"Beaumont says admin access to the system isn’t required to read another user’s Recall database. Another user with an admin account can easily grab any other user’s Recall database and all the Recall screenshots by clicking through a simple UAC prompt."
The person quoted in the article says admin access isn't required and to bolster this gives an example of someone with admin access being able to access the recall database. I'm confused.
The research is... kinda bad. Beaumont critzies that Microsoft stores the data... locally in an SQLite database? Because it's "easy to steal with malware" (just like your browser history, etc). Blew up in the media though...
What's the difference between stealing the history of OCRs of screenshots on anything you did versus the ability to steal my tax/financial documents, business trade secrets, private letters, photos and other information commonly stored on a computer which can be taken in the same manner whether it is on Windows, Linux or macOS?
If someone has admin access to your PC (which they need to access the SQLite file) they could also just install malware that sends everything you do and type over the network.
One difference is the speed apparently. You'd need the malware to be installed for a while. With recall you need to exfiltrate a couple kb of data that's already there on disk.

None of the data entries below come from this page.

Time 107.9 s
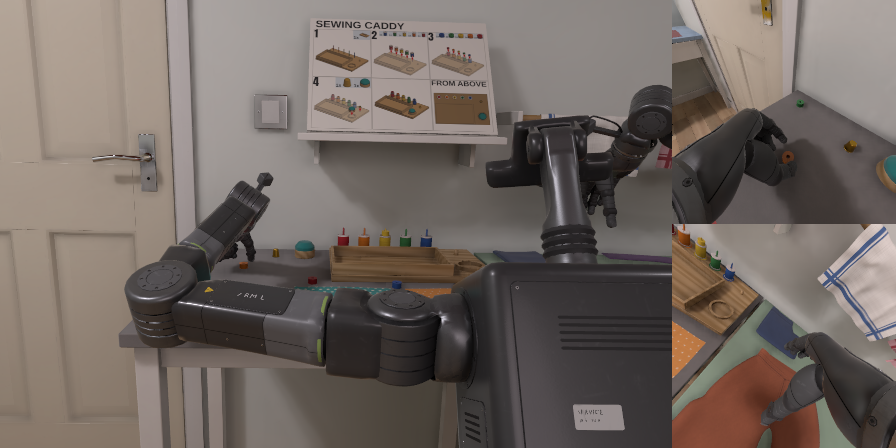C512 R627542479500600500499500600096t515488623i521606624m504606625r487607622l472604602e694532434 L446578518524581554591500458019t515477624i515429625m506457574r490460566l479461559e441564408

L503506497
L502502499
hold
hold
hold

That said, yeah, if the user interacts dumping saved passwords is trivial as well.
Your trust is not required. Like all the "features" Microsoft has forced on its users in the past, it will run on your (their) computer whether you trust them or not. Sure, a few nerds like me will ditch them for other OSes, but most Windows users are trapped, and Microsoft can do whatever it wants to them.
Trust is moot when someone can abuse their position with no consequences. Windows has been the overwhelmingly dominant desktop OS for 30 years and it is unlikely to lose that position any time soon.

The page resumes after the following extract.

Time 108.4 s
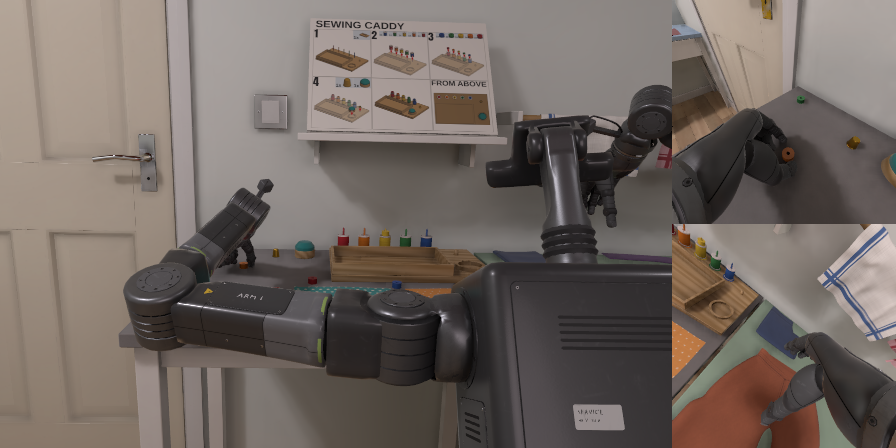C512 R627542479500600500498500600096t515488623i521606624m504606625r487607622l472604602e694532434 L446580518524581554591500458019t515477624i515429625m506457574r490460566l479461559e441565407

It's really refreshing and heartening to see the criticism on Microsoft in the comments there on ars.
I work in a typical MS shop and as usual their evangelism is really strong. Everyone in the admin team is a hardcore Microsoft promoter, everywhere from internally on Yammer and externally on socials. They're probably fishing to get made MVP. But still, I have more self-respect. While they're all eagerly piling on Copilot studio I'm making my own bots with ollama. I don't like having my knowledge and experience locked behind someone else's brand and interests.
I'm very critical and feel they are a mediocre company which mainly floats on being "just good enough to not pass over" because of their marketshare. The old "nobody got fired for buying IBM" thing. I don't think they're actually leaders in anything. They're just big so they're hard to get around. Every third party solution we've replaced with a MS alternative was more capable, more ethical and easier to use. It was always a step back to settle for the MS solution.
Now again with the whole Copilot war they can do nothing wrong in the eyes of my colleagues. I'm glad to see I'm not the only one seeing this.
"Hello, each and every Windows Update actually switches that button from disable to enable. All you have to do is remember to switch it back after every security update." --The future based off Microsofts past behavior.
This is why I left windows recently[0]. When you design an OS that doesn't respect the user's choices, you are no longer in control of the OS. Windows 11 shifted to trying to force people to use Edge. You can't even change the default browser in many cases without some serious work.
And the FTC is going after anyone but Microsoft for anti-competitive behaviors. The desktop world looks bleak for people that depends on Windows.
The person quoted in the article says admin access isn't required and to bolster this gives an example of someone with admin access being able to access the recall database. I'm confused.